Examination of Witness (Questions 280-299)

10 MARCH 2005

SIR ANDREW TURNBULL KCB CVO

  Q280 Mr Heyes: So there is a front office and a back office?

  Sir Andrew Turnbull: There is a back office, but it is the equation of the people who work in the back office being somehow being less valuable to the organisation that is wrong. If you do not get paid, if your payroll function is hopeless, you are doing as much damage to morale as anything else. If you are out on the front line, what you really want is really good support. You want people who will procure good premises for you to work in, give you good IT systems to work with. So there is a concept of back office, but it is not a pejorative term. But it has tended to be used as a pejorative term, in which case it is probably better to talk about corporate functions or support functions because it has become rather misused, that is all I am saying. It is clear that there are back office functions and front office functions.

  Q281 Chairman: So all this banging on about front-line staff in every speech we hear is a mistake and it misunderstands the nature of integrated organisations and we are to hear no more about it.

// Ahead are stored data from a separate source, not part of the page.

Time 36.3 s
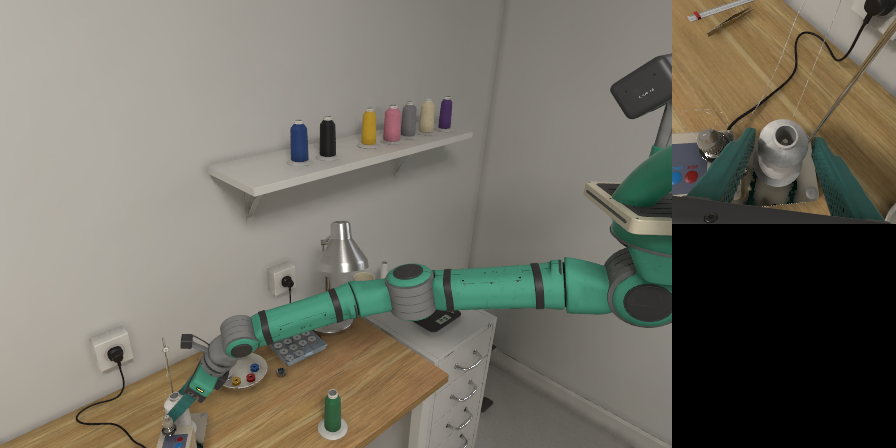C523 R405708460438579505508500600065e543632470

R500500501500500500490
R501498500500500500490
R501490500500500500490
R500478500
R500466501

  Sir Andrew Turnbull: You have to improve both of these. The efficiency of a surgeon can be improved by his own skill and the equipment that he has, but the people who organise the flow of patients and the appointment systems all contribute to his efficiency. It is a team; that is what I am trying to get across.

  Q282 Chairman: All this has really been a mistake.

  Sir Andrew Turnbull: The distinction has been drawn too abruptly.

  Q283 Mr Prentice: Except, in the Cabinet Office memorandum which came to this Committee on the civil service effectiveness, Cabinet Office is talking about front-line public services.

  Sir Andrew Turnbull: There are front-line public services. I am not denying there is a distinction. I am saying do not allow that distinction to draw you into the trap of thinking that back-office people are a waste of space. That kind of equation is too easily made in popular debates.

  Q284 Chairman: That is what we have had. We have had front line good, back line bad. We have been reciting this all over the place and now it has all been a terrible mistake.

  Sir Andrew Turnbull: I am trying in some ways to redress the balance in departments. Where has the traditional strength of the department been? It has been in the people that lead the policy groupings. We want to build up the HR, finance, strategy, communications and IT functions. We have been bringing people into the civil service from outside and that is where a lot of them have gone, because that was where we needed to reinforce our capability.

  Q285 Mr Hopkins: A different theme. There have been profound changes in government over the last 30 years and in the Civil Service. Clearly the model you have now is very different from the model we had 30 years ago; you referred to 20 years yourself. The model in the past was represented, perhaps in a humorous way, by Sir Humphrey and Jim Hacker in Yes Prime Minister, with a strong leader of the civil service representing the Civil Service view to the Prime Minister, giving advice and when the Prime Minister was perhaps getting it wrong, saying "I think, Prime Minister, you ought to do it rather differently". That is the model and now that it has completely changed my impression is that the Head of the Civil Service, the top echelon are now part of the Prime Minister's team, telling people down there to get on with it, not advising the Prime Minister, but making sure that the prime ministerial teams' views are carried out down there. Is that unfair?

  Sir Andrew Turnbull: Like Yes Prime Minister it is a caricature, but it is not entirely without truth. Coming back to where we started with the Ministerial Code, we serve the duly constituted government, we have to give it advice, including advice such as "I would not do that if I were you" or "This is not going to be value for money" or whatever. However, we should not be saying there is a kind of Treasury view or there is a Home Office view and our job is either to persuade the incoming minister to adopt it, or basically starve them into submission so eventually they will come round to our view. I do not think that is our job; it is fundamentally undemocratic to take that view, that we, the Civil Service, should seek to impose our view of the world on the people who are elected, who come in.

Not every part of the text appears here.